I also want to thank the following people for the constructive comments that they added to the text of the thesis made available in its first draft on Google Drive: Christine Young (proofreading the article in English), Wilfrid Niobet (one idea, eight comments, six corrections), Célya Gruson-Daniel (three comments, four corrections), Olivia Dejean (nine corrections), Michaël Jeulin (seven corrections), Catherine Thiolon (ten comments), Caroline Dandurand (five comments), Diane Le Hénaff (three comments), Sophie Aubin (two comments), Nicolas Ricci (one comment), Pauline Rivière (one comment), Frédérique Bordignon (one comment), Sylvie Cocaud (one comment), Marjolaine Hamelin (one comment), Silvère Hanguehard (one comment), Christine Sireyjol (one comment), Odile Viseux (one comment), Véronique Decognet (one comment), Dominique Fournier (two corrections) and all of the “unknown soldiers” who remained anonymous in their comments (82 corrections).

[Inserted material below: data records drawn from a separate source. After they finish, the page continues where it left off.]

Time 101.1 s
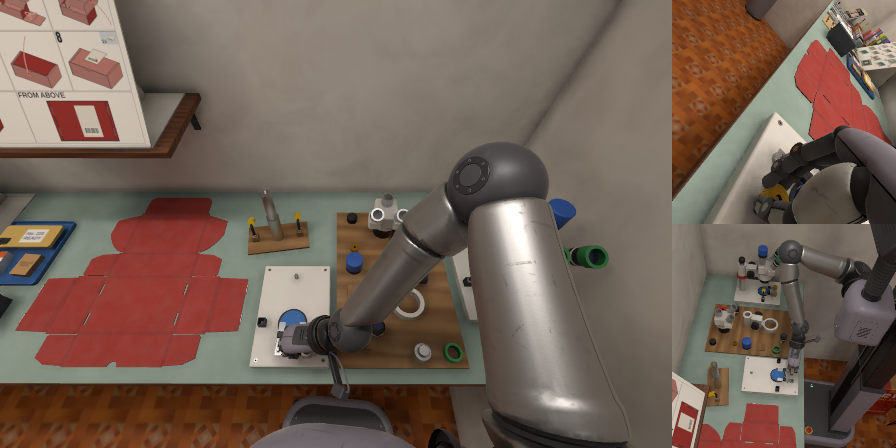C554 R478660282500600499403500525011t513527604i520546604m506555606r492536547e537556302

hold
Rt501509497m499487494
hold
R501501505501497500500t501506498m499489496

Mathieu ANDRO November 2017

Introduction

Libraries already resort to outsourcing certain tasks involved in entering bibliographic records, cataloguing, indexation or OCR correction, to service providers in countries where labor is inexpensive. This outsourcing has remained within a contractual and limited framework and has not profoundly overturned the underlying ways in which libraries work. However, with the development of crowdsourcing, it is possible to imagine externalizing (outsourcing) some of these tasks not to service providers but to “crowds” of Internet users and therefore having amateurs carry out some of the professionals’ work. Crowdsourcing thus changes the paradigm up on which libraries are based, which now largely centers around the creation and conservation of collections. It also changed the relationship between the service providers, namely the librarians, and their consumers, namely the users. The latter are also becoming active producers of services. Crowdsourcing could also interrogate the collection management policies of libraries, which anticipate need based on a supply that is not directly or immediately determined by demand. This is especially the case with the on-demand digitization by crowdfunding, a form of crowdsourcing that calls not on the work of crowds, but on their financial resources, or with the printing on demand which is inseparable from it. With these on-demand economic models, the collection management policy is finally shared with users who decide what will be digitized and/or printed. In this way, the collections become the work of the users.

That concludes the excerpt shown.